The wisdom traditions of East and West have much to say about the value of “not knowing.” Buddhism, for example, talks about “Don’t Know” mind, a natural state of awareness that precedes or underlies our often insubstantial opinions, ideas, and so-called knowings, which are, after all, causes of so much suffering. Not knowing, therefore, can be a wise and skillful means of living.

Socrates, the ancient Athenian philosopher who lived around the time of the Buddha, claimed he was wise only in that he knew he didn’t know, so he went about asking hard questions, seeking to understand. Others, he discovered, were not as wise as he because they believed they knew, when, in most cases, they didn’t.

Medieval Christian mystics describe a “Cloud of Unknowing,” an apparently impenetrable darkness that obscures our view of transcendent reality. Surprisingly, some recommend that we learn to live in this cloud without getting too bent out of shape. Why? Because, they say, there may be something more important than knowing, something beyond knowing.

The Greek word for “unknowing” is agnosis (literally: without knowledge). Thus, one who does not know is “agnostic.” Generally, we use that term for one who does not know the truth about the ultimate mystery of divinity. But what about the proximate mysteries of humanity?

I mean, do we know—can we really know—what makes humans tick? We can read poetry, we can study spirituality and psychology and philosophy, but when a young man blasts his way into an elementary school and murders several dozen people, mostly small children, can we really know what it means? Can we “explain” it? Make sense of it? Are we not, in times like these, agnostic too? Are we not enveloped in yet another cloud of unknowing?

In her poem, “What Is There Beyond Knowing” (New and Selected Poems, 2005), Mary Oliver frankly admits that what she knows is so insignificant it could fit in a backpack slung casually over a shoulder, almost weightless.
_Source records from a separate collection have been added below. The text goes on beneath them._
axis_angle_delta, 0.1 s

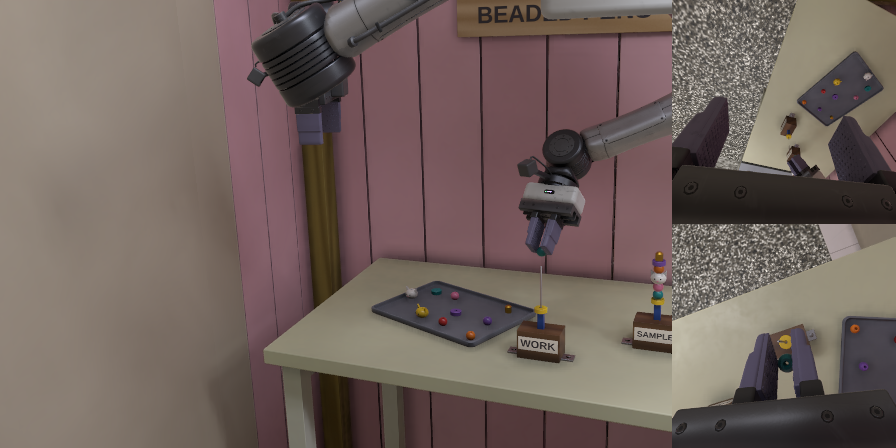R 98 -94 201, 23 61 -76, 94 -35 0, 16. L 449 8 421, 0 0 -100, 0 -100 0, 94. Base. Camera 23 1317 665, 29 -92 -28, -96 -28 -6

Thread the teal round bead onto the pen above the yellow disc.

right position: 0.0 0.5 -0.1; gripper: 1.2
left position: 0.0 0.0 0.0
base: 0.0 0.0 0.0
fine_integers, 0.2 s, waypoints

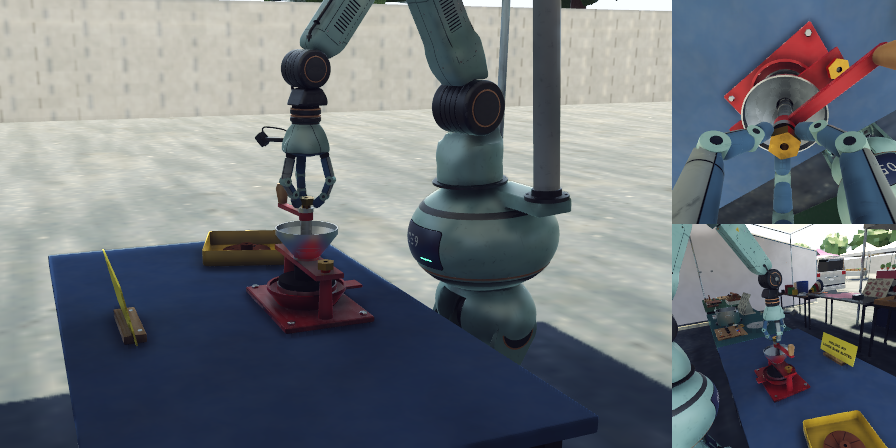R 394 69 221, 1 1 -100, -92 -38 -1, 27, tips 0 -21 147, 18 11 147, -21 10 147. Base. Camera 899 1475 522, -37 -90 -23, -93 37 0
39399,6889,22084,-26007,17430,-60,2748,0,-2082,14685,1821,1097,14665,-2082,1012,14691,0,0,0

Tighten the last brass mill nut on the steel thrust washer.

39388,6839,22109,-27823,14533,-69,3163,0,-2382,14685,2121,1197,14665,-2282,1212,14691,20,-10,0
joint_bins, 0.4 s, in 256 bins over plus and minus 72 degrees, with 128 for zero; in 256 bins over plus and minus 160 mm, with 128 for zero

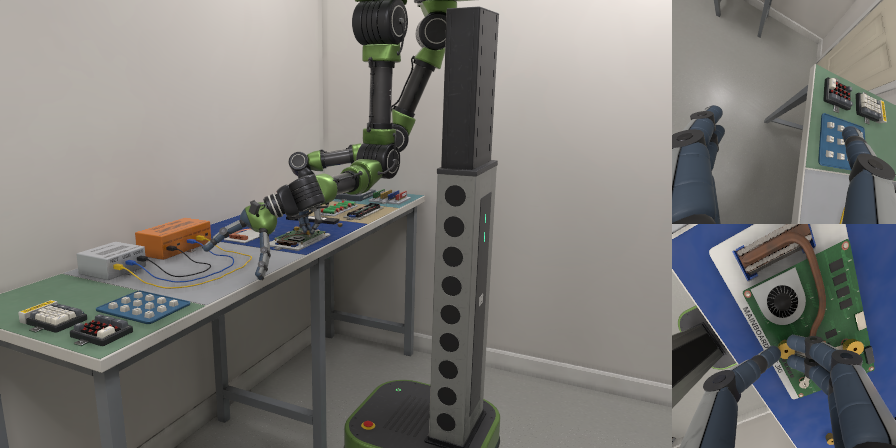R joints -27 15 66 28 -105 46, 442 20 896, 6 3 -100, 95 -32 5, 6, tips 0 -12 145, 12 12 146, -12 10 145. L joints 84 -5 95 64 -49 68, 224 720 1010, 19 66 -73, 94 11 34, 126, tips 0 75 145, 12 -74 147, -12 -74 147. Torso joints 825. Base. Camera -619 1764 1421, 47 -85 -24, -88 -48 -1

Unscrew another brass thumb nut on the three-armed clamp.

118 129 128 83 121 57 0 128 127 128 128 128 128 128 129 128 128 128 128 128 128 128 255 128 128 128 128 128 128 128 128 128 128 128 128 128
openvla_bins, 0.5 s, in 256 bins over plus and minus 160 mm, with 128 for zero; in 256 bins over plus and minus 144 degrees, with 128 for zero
She admits that she has only “follow[ed] a thought quietly to its logical end” on a few occasions. “Mostly,” she says, “I just stand in the dark field, / in the middle of the world, breathing / in and out.”

Ironically, I chose this poem for Lectio Poetica several days before the shooting in Newtown, Connecticut in December. That Sunday morning, just two days afterward, it seemed particularly poignant. A small group of us sat together for a few hours in a dark field in the middle of a world gone mad, unable to follow a thought to any logical conclusion, just breathing in and out. Not knowing. Curiously, however, the poem and the silence and the quiet conversation that followed somehow began to transform the darkness of not-knowing into something else. Something more luminous. Something like . . . compassion. Not only for the victims and their families, but also for ourselves and, yes, even for the one who perpetrated such unimaginable violence.

Mary Oliver asks a Socratic sort of question: “What is there beyond knowing that keeps calling to me?”

Certainly the need for explanation, for understanding, for knowing and even for believing, keeps calling to me. But as I reflect on what I experienced in our contemplative circle that Sunday morning a few weeks ago—as I recall what I saw in the faces and hearts of those who gathered—I realize that at least one thing beyond knowing keeps calling as well: compassion. The word means, in Latin, “to suffer with” another.

Compassion is a mystery, beyond logic, often beyond comprehension. Yet it’s real. It’s weighty and substantial, unlike so much that I know, or think I know or merely believe. Compassion, in fact, can be quite heavy. In times like these, it can seem nearly impossible to bear. Who wants it?

Ah, but compassion is that which—beyond all reason—keeps calling to me, to us.

As we begin the mysterious and unpredictable journey of another year, may we have the strength to take up the burden of compassion again and again as we move, at times, through dark clouds of unknowing. May compassion, like rain, condense out of those clouds and water parched souls. May we stand in the dark field of the world, breathing in suffering and breathing out peace. Even when it makes no sense at all.